Я в ужасе инстинктивно делаю шаг назад и, не удержав равновесия, падаю. Это служит сигналом к действию самого крупного из них – он без промедления кидается на меня, метя в шею. Я лишь успеваю заметить желтизну оскаленных клыков, да на верхней ветке дерева облюбованную мной птичку, из глазной орбиты которой на меня смотрит зияющая пустота.
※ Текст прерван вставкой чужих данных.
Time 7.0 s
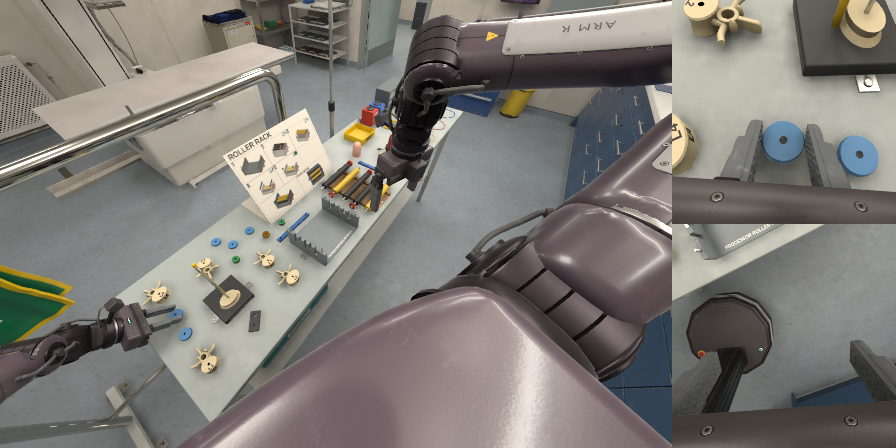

Страх моментально замораживает душу, заставляя тело безвольной массой покорно ждать своего конца. Как в замедленном кино смотрю прямо в пасть нависающего надо мной чудовища. На мгновение вспыхивает темнота- словно экран кино погас. Но уже в следующую секунду я понимаю, что это огромная черная масса молнией вклинилась между гиеной и мной. Cеро – черным комом они катятся по траве, рыча и брызгая кровавой пеной. Потом черная масса отслаивается, оказываясь сверху. Это крупная, взрослая волчица. По ее сильному телу волнами мышц расходится напряжение, пока она держит мертвой хваткой горло противника. Развязка битвы так же стремительна, как и начало.
Я слышу отчаянный хрип, беспомощно скатывающийся в недра груди умирающего в конвульсиях животного. Дождавшись пока последняя судорога стихнет, волчица оставляет труп и занимает позицию между мной и оставшимися пятью гиенами. Они пока не атакуют, но и уходить похоже не собираются. Удерживая их в поле внимания, волчица смотрит на меня своим пронзительно зеленым глазом, в доли секунды включая у меня в голове все ту же сигнальную лампочку. Беги! Спасайся! И дежавю уже управляет моим телом с той лишь разницей, что нет знакомых ступенек и спасительной дермантиновой двери. Убегая, слышу за спиной рык, хрипы и звук рвущейся плоти. Но вскоре все это вытесняет стук сердца в ушах. Я во всю прыть мчусь к противоположному краю поляны и, разрезая собой кусты, скрываюсь за широкими деревьями.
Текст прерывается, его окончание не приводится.